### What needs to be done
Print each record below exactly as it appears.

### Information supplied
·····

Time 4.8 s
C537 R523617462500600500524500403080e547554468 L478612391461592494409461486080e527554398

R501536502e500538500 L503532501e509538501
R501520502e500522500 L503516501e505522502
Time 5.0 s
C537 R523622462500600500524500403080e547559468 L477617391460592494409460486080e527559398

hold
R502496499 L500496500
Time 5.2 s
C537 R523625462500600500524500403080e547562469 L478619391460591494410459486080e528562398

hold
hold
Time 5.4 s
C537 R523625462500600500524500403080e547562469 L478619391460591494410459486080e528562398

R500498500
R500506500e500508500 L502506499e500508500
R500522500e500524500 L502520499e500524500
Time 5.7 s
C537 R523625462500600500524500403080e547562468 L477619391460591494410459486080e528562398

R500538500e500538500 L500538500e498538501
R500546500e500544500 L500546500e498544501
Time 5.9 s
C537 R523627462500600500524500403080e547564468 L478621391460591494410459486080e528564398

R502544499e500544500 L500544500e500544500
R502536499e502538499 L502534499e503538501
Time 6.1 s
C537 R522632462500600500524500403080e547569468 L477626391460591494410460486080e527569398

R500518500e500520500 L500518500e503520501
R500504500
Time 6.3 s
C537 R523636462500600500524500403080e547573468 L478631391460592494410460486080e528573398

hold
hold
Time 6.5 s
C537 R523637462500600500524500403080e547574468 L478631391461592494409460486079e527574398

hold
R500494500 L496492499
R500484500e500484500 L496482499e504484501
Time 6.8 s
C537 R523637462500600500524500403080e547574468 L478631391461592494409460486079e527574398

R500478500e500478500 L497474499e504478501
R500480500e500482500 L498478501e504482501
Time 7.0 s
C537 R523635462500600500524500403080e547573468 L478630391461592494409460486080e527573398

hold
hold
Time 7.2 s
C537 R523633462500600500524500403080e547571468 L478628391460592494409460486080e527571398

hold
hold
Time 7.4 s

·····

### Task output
Time 4.8 s
C537 R523617462500600500524500403080e547554468 L478612391461592494409461486080e527554398

R501536502e500538500 L503532501e509538501
R501520502e500522500 L503516501e505522502
Time 5.0 s
C537 R523622462500600500524500403080e547559468 L477617391460592494409460486080e527559398

hold
R502496499 L500496500
Time 5.2 s
C537 R523625462500600500524500403080e547562469 L478619391460591494410459486080e528562398

hold
hold
Time 5.4 s
C537 R523625462500600500524500403080e547562469 L478619391460591494410459486080e528562398

R500498500
R500506500e500508500 L502506499e500508500
R500522500e500524500 L502520499e500524500
Time 5.7 s
C537 R523625462500600500524500403080e547562468 L477619391460591494410459486080e528562398

R500538500e500538500 L500538500e498538501
R500546500e500544500 L500546500e498544501
Time 5.9 s
C537 R523627462500600500524500403080e547564468 L478621391460591494410459486080e528564398

R502544499e500544500 L500544500e500544500
R502536499e502538499 L502534499e503538501
Time 6.1 s
C537 R522632462500600500524500403080e547569468 L477626391460591494410460486080e527569398

R500518500e500520500 L500518500e503520501
R500504500
Time 6.3 s
C537 R523636462500600500524500403080e547573468 L478631391460592494410460486080e528573398

hold
hold
Time 6.5 s
C537 R523637462500600500524500403080e547574468 L478631391461592494409460486079e527574398

hold
R500494500 L496492499
R500484500e500484500 L496482499e504484501
Time 6.8 s
C537 R523637462500600500524500403080e547574468 L478631391461592494409460486079e527574398

R500478500e500478500 L497474499e504478501
R500480500e500482500 L498478501e504482501
Time 7.0 s
C537 R523635462500600500524500403080e547573468 L478630391461592494409460486080e527573398

hold
hold
Time 7.2 s
C537 R523633462500600500524500403080e547571468 L478628391460592494409460486080e527571398

hold
hold
Time 7.4 s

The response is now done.